LENSAINDONESIA.COM: Peringatan 60 tahun Konferensi Asia Afrika (KAA) yang dimulai 19-24 April 205 di Jakarta dan Bandung memiliki sejumlah agenda. Namun, aktivis AIDS dari AIDS Wacth menyayangkan masalah AIDS luput dari perhatian.
Kasus HIV/AIDS yang terdeteksi di kawasan Asia dan Afrika mencapai 29.500.000 atau 84,29 persen dari kasus global yaitu 35.000.000. Infeksi HIV baru di kawasan Asia Afrika diperkirakan antara 1.564.000 – 2.151.000 setiap tahun.
Baca juga: Peringatan ke-60 Konferensi Asia Afrika resmi dibuka dan Konferensi Asia-Afrika akan dihadiri 32 kepala negara
“Angka-angka inikan sangat nyata, tapi banyak pemimipin di Asia dan Afrika menutup mata karena mereka memakai pijakan moral dalam memandang HIV/AIDS sebagai fakta medis,” ujar Syaiful, Minggu (19/4/2015).
Banyak negara di Asia dan Afrika selalu mengatakan sebagai negara timur yang berbudaya dan beragama sehingga mereka pun menampik HIV/AIDS sebagai ancaman kesehatan masyarakat terhadap negaranya.
Seperti Indonesia di awal-awal epidemi di tahun 1980-an selalu mengatakan bahwa AIDS tidak akan masuk ke Indonesia karena masyarakat Indonesia berbudaya timur dan beragama.
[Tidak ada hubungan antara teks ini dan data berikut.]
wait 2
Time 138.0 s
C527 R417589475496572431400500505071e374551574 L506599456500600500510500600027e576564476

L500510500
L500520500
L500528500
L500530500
Faktanya, tanggal 31 Desember 2014 sudah dilaporkan 225.928 kasus HIV/AIDS yang terdiri atas 160.138 HIV dan 65.790 AIDS dengan 11.801 kematian.
Beberapa negara bisa menjalankan program yang konkret untuk menurunkan insiden infeksi HIV baru, terutama pada laki-laki dewasa. Thailand, misalnya, melalui program “wajib kondom 100 persen” negara itu berhasil menurunkan insiden infeksi HIV baru. “Nah, pengalaman Thailand ini ‘kan bisa menjadi bagian dari perbincangan di peringatan KAA,” kata Syaiful.
Karena pengidap HIV/AIDS harus meminum obat antiretroviral (ARV) sepanjang hidupnya, maka itu artinya memerlukan kesinambungan dalam memperoleh obat. Menurut Syaiful, aspek ini juga bisa menjadi bagian dari pembicaraan multilateral.
Misalnya merancang pabrik obat ARV agar harganya murah sehingga tidak menjadi beban bagi pengidap HIV/AIDS karena banyak pengidap HIV/AIDS di Asia dan Afrika hidup di negara miskin.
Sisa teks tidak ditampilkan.